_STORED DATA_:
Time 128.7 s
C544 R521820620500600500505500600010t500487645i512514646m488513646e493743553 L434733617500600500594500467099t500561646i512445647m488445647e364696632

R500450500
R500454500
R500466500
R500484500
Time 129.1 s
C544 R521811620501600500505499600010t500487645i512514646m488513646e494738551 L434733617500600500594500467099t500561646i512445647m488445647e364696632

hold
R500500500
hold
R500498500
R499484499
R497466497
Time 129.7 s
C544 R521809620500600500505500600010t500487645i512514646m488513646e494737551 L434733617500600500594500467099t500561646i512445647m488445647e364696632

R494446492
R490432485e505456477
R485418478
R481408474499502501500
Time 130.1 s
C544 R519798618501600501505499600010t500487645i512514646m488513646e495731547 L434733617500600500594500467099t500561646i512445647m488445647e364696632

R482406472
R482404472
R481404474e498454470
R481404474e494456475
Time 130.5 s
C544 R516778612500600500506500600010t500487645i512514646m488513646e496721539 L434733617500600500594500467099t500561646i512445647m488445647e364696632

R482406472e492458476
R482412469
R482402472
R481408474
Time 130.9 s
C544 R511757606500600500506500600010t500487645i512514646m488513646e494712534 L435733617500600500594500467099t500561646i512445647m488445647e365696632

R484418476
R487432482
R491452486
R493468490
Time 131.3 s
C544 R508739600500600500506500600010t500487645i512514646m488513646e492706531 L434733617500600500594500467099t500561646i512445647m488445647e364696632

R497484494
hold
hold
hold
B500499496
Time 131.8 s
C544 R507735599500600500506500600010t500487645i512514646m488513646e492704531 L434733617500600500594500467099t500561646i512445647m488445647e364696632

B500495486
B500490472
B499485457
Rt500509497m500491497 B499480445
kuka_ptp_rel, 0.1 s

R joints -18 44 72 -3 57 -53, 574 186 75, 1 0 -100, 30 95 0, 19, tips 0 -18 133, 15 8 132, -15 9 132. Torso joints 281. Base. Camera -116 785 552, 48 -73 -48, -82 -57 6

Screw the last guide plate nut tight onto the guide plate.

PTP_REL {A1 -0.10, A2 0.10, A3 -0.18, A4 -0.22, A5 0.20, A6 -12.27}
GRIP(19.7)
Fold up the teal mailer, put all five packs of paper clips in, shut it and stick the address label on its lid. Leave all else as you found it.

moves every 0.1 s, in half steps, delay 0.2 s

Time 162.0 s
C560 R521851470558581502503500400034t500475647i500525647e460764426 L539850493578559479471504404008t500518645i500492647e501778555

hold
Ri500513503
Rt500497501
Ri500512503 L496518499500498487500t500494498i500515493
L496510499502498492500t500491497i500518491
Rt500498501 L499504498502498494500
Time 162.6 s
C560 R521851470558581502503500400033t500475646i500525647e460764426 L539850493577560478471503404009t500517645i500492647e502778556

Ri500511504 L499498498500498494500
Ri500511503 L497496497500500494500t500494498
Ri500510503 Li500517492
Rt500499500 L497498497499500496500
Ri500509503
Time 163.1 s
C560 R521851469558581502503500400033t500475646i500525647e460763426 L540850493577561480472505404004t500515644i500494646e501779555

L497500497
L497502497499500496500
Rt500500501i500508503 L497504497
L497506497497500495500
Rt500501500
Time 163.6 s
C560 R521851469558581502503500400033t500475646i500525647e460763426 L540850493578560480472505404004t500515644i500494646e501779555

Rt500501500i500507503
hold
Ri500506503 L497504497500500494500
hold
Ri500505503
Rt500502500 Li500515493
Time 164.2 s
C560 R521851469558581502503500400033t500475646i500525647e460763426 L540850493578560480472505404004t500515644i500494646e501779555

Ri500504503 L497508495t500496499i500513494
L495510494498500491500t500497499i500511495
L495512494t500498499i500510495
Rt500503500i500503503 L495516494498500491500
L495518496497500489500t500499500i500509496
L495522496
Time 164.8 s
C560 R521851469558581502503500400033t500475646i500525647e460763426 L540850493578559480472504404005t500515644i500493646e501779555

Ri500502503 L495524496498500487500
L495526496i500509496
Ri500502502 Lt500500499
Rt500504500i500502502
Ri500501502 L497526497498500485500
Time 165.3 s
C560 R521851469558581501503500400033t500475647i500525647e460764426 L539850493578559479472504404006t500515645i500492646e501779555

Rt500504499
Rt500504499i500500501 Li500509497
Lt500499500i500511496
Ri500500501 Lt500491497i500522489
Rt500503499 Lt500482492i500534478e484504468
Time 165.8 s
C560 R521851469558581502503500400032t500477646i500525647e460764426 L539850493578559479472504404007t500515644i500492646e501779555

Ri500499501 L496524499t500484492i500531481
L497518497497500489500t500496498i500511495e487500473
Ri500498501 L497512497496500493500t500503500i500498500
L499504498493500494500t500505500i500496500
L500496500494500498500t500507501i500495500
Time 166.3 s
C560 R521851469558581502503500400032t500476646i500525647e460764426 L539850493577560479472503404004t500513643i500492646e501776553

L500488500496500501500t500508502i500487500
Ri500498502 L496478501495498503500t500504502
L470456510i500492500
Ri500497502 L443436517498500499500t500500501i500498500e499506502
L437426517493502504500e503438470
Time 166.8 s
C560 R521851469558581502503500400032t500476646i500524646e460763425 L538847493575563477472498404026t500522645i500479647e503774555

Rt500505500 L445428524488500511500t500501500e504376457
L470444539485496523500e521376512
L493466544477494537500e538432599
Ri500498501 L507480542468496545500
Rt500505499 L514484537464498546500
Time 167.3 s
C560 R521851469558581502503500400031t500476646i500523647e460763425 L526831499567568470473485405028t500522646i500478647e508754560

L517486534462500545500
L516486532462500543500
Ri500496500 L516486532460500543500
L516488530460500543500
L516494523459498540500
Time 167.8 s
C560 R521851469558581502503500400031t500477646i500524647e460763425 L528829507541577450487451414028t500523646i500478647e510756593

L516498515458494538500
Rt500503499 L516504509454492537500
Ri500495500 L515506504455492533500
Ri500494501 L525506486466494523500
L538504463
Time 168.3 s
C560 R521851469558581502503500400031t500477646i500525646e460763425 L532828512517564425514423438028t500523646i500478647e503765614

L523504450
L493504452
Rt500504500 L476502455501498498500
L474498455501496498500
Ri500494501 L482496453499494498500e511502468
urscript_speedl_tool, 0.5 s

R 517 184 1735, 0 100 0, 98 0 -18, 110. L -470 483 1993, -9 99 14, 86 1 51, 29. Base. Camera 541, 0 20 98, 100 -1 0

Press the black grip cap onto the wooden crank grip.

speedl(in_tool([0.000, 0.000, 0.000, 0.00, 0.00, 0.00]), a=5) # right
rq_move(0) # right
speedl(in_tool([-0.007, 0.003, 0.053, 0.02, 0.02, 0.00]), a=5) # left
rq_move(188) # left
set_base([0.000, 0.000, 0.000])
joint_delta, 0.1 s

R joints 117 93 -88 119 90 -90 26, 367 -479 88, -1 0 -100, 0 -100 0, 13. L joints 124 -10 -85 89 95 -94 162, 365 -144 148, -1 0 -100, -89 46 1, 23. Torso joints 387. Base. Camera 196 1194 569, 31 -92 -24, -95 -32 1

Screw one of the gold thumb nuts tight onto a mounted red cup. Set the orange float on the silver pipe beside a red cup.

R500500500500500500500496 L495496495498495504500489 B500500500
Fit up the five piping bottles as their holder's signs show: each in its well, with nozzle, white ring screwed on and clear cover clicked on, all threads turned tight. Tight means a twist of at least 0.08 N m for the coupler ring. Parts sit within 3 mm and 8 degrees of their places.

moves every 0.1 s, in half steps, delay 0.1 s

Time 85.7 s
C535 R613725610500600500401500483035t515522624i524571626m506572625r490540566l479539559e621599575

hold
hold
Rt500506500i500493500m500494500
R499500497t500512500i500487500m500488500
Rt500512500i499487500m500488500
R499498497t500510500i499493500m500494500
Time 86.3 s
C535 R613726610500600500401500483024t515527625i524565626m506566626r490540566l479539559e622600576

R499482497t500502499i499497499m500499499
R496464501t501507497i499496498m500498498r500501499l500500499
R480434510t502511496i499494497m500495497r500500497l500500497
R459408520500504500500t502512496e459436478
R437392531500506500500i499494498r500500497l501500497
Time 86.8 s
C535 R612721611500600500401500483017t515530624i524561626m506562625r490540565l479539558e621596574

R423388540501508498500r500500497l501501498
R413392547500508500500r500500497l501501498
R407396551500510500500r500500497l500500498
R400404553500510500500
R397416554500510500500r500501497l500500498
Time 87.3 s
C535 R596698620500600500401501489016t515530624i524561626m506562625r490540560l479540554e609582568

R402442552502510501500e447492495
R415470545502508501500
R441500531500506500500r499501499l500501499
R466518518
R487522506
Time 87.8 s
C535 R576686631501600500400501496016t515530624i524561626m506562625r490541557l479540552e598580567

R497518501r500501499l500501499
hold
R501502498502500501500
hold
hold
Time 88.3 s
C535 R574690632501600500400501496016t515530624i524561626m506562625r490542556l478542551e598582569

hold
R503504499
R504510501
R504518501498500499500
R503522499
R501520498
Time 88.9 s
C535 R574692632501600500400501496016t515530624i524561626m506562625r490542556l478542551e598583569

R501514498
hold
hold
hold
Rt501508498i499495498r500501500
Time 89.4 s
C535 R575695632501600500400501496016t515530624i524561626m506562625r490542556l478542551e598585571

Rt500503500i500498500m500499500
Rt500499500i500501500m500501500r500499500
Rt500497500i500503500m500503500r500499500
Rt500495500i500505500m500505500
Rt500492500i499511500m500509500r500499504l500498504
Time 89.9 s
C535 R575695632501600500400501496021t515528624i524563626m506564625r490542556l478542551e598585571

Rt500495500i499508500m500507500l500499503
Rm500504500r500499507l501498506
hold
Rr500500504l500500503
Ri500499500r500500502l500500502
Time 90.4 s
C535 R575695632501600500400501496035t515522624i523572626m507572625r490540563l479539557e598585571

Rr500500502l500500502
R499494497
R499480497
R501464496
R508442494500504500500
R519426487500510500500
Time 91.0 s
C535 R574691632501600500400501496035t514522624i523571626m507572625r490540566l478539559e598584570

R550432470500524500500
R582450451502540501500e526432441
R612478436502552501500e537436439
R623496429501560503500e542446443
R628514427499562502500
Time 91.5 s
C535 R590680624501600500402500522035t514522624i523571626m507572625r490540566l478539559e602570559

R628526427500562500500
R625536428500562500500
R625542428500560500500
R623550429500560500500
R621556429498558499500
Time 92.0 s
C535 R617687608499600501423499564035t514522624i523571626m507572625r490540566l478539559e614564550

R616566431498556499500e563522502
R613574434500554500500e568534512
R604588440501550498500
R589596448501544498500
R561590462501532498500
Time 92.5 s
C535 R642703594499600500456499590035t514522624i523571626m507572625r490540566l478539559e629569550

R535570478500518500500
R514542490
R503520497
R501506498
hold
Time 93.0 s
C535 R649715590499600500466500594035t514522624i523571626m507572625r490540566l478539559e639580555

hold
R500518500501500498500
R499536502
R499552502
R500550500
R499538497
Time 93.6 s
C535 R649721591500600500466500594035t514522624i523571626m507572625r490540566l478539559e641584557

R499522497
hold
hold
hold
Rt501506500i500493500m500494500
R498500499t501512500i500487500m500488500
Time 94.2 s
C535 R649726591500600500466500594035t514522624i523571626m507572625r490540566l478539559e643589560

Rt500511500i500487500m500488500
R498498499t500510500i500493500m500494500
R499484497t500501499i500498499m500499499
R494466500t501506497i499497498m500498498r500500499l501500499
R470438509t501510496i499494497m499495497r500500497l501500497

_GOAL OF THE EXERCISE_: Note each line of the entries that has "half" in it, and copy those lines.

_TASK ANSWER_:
moves every 0.1 s, in half steps, delay 0.2 s
moves every 0.1 s, in half steps, delay 0.1 s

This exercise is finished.